The becquerel (symbol: Bq) is the SI (International System of Units) derived unit for radioactivity. One becquerel is defined as the activity of a quantity of radioactive material in which one nucleus decays per second. It is a measure of the rate at which a given radioactive substance is undergoing radioactive decay. The becquerel is a relatively small unit, and often larger multiples such as kilobecquerels (kBq), megabecquerels (MBq), gigabecquerels (GBq), terabecquerels (TBq), and so on are used when dealing with significant quantities of radioactive substances. The unit is named after Henri Becquerel, one of the discoverers of radioactivity.

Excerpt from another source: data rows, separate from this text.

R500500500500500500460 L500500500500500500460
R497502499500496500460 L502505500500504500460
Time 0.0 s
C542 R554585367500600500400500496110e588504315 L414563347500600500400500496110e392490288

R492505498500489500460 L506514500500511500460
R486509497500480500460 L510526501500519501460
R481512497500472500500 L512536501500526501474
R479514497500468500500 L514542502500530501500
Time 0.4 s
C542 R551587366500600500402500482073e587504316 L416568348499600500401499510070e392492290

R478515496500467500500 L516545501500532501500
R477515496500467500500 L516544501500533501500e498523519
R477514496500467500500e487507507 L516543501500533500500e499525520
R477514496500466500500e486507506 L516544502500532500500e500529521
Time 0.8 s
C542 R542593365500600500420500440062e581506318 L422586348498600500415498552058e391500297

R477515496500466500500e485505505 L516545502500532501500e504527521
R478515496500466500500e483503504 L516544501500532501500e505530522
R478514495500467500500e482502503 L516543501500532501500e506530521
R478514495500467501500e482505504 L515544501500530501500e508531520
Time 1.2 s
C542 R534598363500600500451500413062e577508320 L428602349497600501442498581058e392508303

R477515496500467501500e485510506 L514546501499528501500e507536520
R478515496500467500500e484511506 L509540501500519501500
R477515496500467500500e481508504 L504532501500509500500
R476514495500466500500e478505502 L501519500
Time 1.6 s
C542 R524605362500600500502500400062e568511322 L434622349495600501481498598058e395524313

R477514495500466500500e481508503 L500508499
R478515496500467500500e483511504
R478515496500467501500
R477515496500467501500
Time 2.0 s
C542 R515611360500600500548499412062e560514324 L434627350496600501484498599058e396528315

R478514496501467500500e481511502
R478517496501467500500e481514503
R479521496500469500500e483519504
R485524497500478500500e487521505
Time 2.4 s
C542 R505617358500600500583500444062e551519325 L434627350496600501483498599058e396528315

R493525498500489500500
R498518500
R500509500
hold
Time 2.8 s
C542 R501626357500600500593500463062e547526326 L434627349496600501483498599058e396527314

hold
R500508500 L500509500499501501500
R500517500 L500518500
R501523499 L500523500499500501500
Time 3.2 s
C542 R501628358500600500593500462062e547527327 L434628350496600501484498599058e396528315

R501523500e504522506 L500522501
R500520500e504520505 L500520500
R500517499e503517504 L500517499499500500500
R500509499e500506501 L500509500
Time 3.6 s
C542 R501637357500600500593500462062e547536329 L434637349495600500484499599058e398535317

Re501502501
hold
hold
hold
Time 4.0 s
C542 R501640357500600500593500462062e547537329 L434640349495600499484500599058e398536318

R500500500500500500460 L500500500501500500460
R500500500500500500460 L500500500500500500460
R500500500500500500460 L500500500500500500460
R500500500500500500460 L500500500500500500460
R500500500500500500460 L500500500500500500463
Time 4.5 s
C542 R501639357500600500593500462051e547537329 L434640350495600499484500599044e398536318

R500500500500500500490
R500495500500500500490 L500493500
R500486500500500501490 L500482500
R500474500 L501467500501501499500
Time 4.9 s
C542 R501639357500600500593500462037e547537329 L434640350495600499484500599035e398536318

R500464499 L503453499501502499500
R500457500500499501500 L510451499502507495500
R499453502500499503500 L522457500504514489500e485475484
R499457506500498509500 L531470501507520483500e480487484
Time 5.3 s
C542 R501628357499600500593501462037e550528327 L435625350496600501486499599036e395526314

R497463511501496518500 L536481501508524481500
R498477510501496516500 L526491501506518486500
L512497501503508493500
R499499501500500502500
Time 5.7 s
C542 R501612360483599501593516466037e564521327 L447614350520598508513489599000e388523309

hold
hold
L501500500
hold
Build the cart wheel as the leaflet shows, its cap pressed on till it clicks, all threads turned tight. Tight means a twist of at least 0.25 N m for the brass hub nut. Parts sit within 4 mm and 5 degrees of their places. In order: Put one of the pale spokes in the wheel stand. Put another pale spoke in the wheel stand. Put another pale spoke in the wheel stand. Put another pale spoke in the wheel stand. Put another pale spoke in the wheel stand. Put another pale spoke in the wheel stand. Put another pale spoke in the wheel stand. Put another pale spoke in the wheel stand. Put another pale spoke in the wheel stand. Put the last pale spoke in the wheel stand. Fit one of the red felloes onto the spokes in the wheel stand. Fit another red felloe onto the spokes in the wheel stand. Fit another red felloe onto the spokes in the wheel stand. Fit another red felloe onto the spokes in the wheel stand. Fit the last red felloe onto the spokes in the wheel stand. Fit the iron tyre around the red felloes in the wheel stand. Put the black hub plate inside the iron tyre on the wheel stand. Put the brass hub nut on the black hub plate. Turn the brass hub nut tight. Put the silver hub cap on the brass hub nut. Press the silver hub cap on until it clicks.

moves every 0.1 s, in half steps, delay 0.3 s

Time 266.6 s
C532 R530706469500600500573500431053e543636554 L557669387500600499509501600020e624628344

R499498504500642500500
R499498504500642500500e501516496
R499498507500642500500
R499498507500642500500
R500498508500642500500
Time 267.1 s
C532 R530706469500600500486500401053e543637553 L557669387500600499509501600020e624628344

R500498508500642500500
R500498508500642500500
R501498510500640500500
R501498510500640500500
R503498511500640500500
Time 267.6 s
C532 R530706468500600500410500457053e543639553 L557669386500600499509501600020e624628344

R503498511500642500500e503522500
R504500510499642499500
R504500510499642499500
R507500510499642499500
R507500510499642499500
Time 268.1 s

What unit is used to measure radioactivity?

Radioactivity is measured in a unit called the becquerel (Bq). One becquerel is defined as the activity of a quantity of radioactive material in which one nucleus decays per second. It's a measure of the rate at which a sample of radioactive material is undergoing nuclear decay. Another older unit of radioactivity is the curie (Ci), which was originally based on the radioactivity of one gram of radium-226. The curie is a much larger unit than the becquerel, with one curie equal to 3.7 × 10¹⁰ becquerels. For measuring radiation dose absorbed by biological tissue, the gray (Gy) is used, and for the risk of radiation exposure, the sievert (Sv) is the unit of choice. Both of these units take into account the biological effects of radiation, not just the activity.